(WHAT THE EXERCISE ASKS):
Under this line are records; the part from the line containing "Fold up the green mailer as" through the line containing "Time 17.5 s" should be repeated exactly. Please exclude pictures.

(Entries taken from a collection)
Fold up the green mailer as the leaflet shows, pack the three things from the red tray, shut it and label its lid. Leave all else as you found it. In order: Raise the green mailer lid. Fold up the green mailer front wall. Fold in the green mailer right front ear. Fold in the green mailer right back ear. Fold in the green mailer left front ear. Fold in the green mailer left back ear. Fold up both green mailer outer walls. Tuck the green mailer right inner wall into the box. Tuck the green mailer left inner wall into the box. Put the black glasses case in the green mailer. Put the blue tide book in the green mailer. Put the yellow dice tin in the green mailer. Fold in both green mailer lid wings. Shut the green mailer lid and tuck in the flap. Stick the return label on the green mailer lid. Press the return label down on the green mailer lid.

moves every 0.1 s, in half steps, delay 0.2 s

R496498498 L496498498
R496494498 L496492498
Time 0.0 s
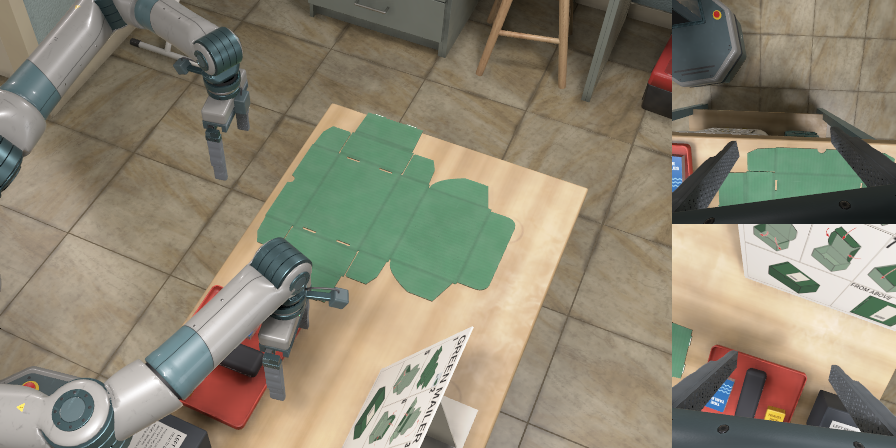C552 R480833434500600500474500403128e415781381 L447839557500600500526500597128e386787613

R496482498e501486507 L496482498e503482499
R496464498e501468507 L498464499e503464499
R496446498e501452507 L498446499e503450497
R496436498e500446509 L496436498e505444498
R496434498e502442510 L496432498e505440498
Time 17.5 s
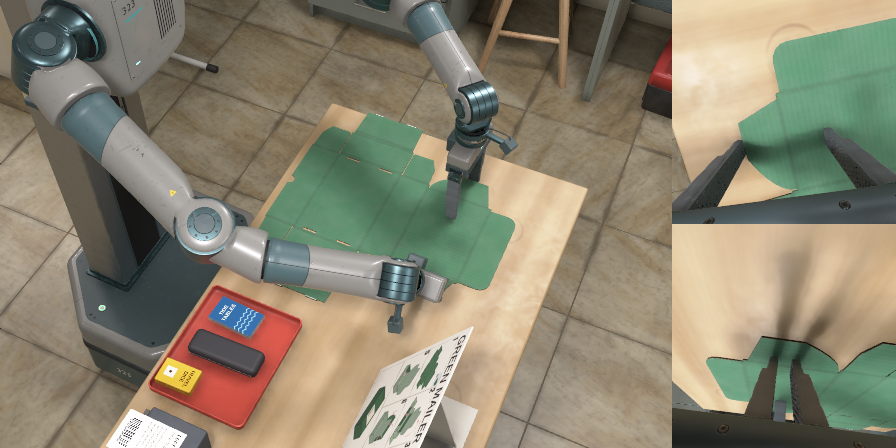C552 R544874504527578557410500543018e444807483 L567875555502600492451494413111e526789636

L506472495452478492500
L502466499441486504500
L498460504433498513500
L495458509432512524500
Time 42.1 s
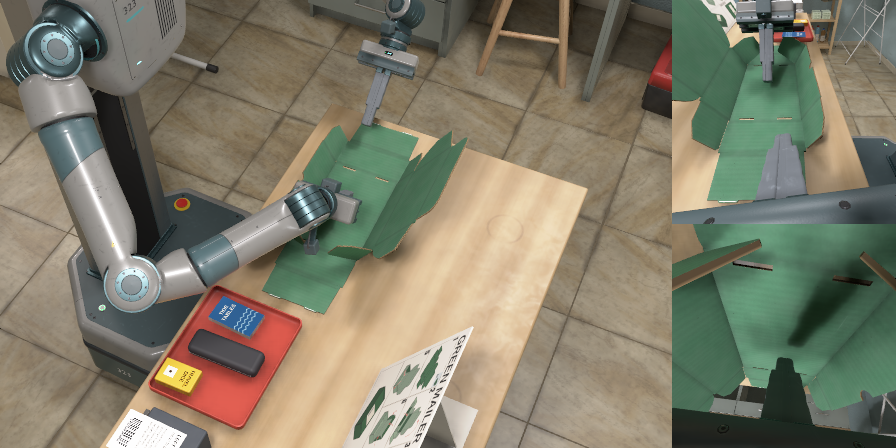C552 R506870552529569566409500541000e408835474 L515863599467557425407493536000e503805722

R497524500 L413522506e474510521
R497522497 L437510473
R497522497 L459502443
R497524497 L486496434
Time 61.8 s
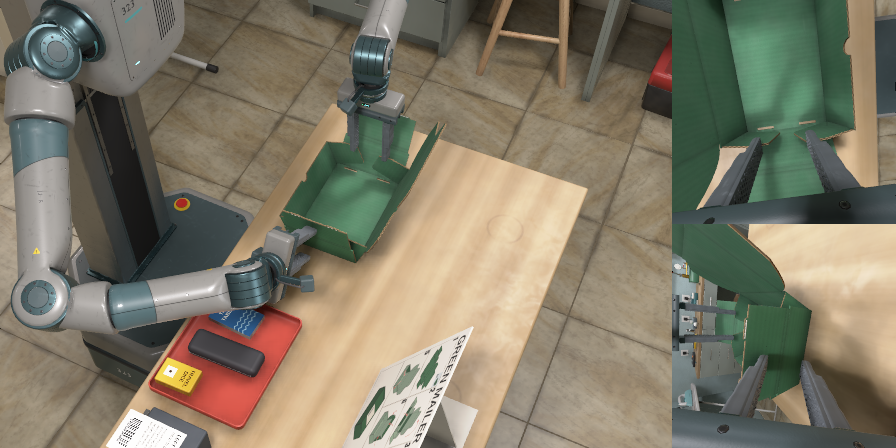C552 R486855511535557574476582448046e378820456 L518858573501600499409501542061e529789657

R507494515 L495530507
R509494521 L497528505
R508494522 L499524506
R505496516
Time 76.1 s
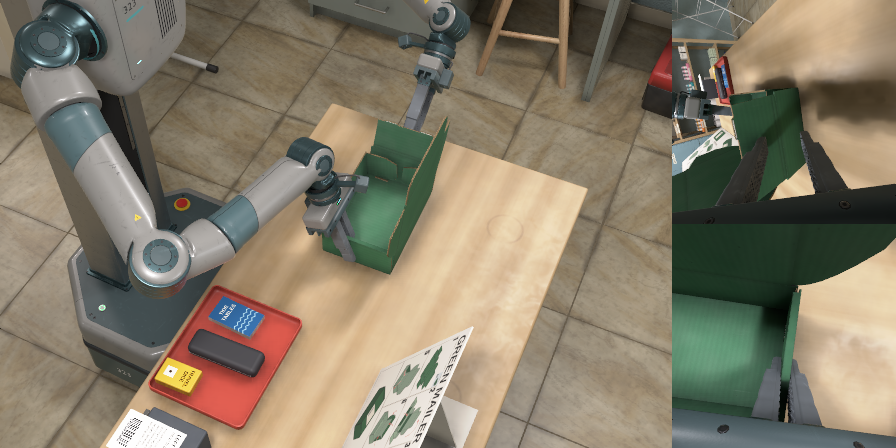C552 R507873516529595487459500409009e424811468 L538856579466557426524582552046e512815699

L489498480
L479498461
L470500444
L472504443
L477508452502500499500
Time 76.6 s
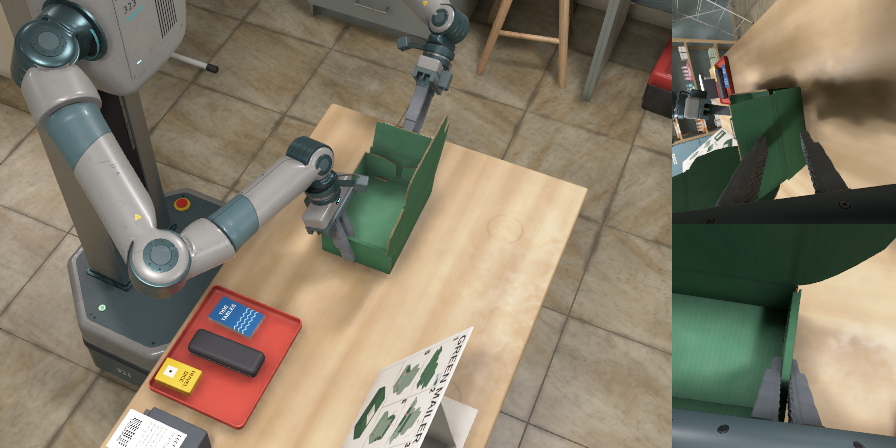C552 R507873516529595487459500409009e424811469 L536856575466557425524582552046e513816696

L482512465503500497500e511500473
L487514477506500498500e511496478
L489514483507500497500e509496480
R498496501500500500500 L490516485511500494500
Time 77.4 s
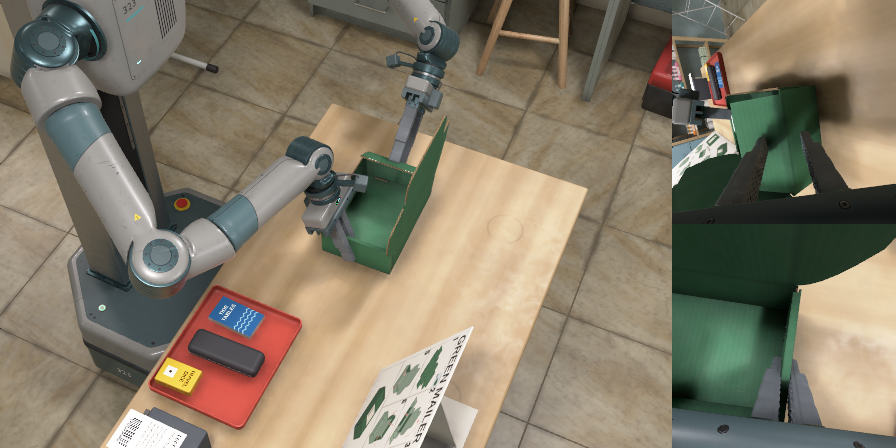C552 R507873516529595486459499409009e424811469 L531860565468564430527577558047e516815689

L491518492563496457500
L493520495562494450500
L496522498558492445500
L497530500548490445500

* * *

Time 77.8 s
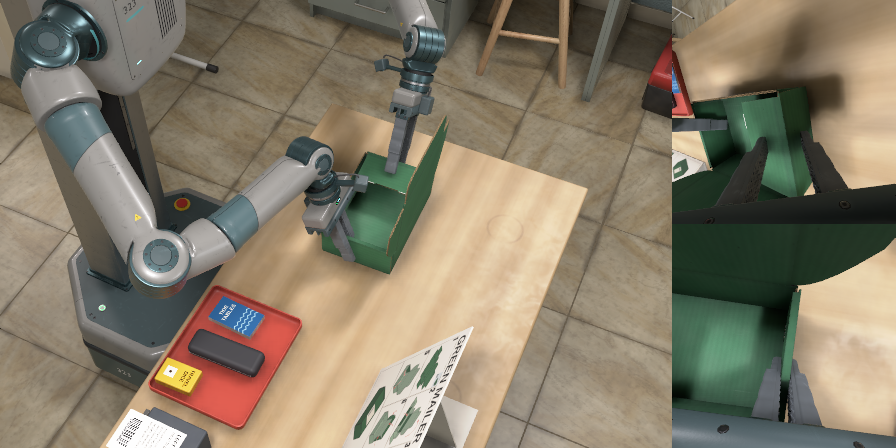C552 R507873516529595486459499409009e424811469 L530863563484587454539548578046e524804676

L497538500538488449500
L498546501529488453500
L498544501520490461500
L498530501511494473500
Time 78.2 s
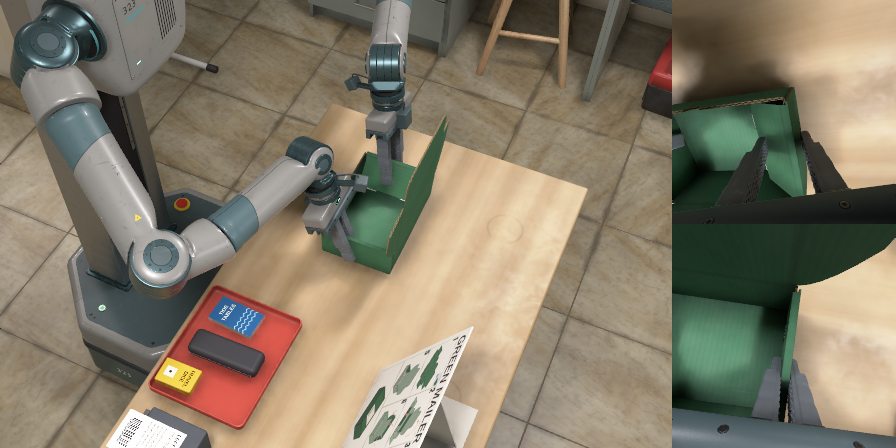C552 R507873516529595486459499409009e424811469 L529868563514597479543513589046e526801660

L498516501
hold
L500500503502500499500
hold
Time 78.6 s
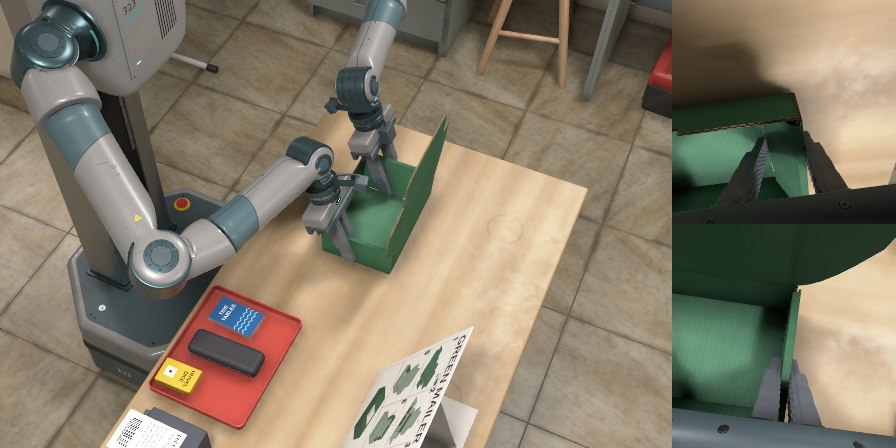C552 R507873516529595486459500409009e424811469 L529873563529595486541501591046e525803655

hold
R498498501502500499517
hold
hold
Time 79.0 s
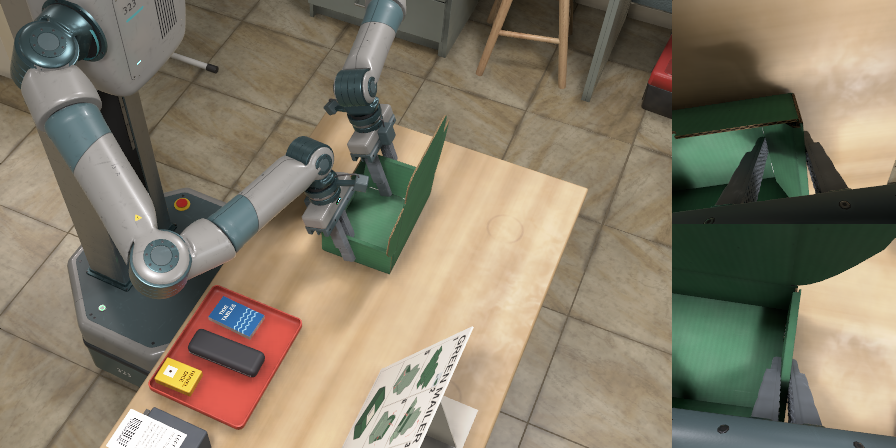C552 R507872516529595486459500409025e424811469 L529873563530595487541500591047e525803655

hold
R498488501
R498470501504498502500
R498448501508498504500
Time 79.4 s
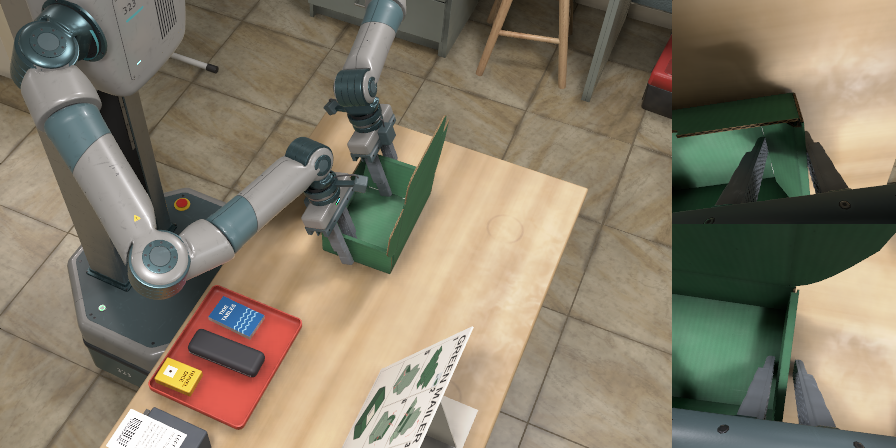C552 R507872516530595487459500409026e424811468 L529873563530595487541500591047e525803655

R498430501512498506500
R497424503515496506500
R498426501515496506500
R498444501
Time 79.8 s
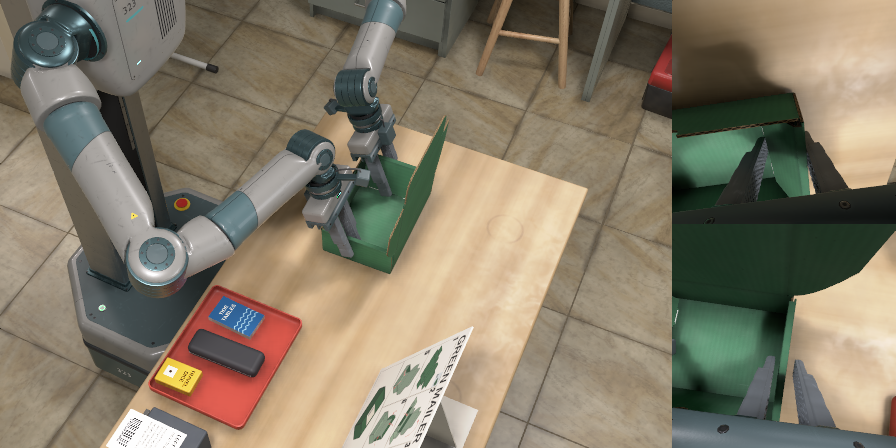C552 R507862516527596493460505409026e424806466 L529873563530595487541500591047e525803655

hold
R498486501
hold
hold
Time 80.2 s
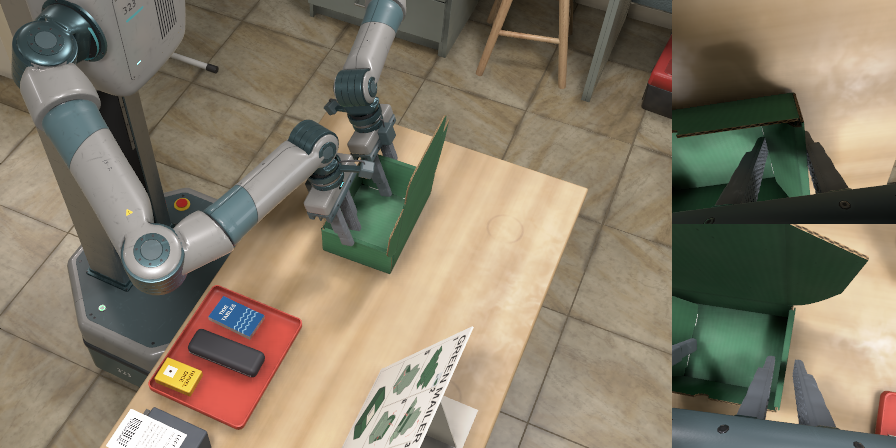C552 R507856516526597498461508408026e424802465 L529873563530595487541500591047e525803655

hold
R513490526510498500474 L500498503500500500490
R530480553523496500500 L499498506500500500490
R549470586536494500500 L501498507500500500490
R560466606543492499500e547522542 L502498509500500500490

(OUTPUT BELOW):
Fold up the green mailer as the leaflet shows, pack the three things from the red tray, shut it and label its lid. Leave all else as you found it. In order: Raise the green mailer lid. Fold up the green mailer front wall. Fold in the green mailer right front ear. Fold in the green mailer right back ear. Fold in the green mailer left front ear. Fold in the green mailer left back ear. Fold up both green mailer outer walls. Tuck the green mailer right inner wall into the box. Tuck the green mailer left inner wall into the box. Put the black glasses case in the green mailer. Put the blue tide book in the green mailer. Put the yellow dice tin in the green mailer. Fold in both green mailer lid wings. Shut the green mailer lid and tuck in the flap. Stick the return label on the green mailer lid. Press the return label down on the green mailer lid.

moves every 0.1 s, in half steps, delay 0.2 s

R496498498 L496498498
R496494498 L496492498
Time 0.0 s
C552 R480833434500600500474500403128e415781381 L447839557500600500526500597128e386787613

R496482498e501486507 L496482498e503482499
R496464498e501468507 L498464499e503464499
R496446498e501452507 L498446499e503450497
R496436498e500446509 L496436498e505444498
R496434498e502442510 L496432498e505440498
Time 17.5 s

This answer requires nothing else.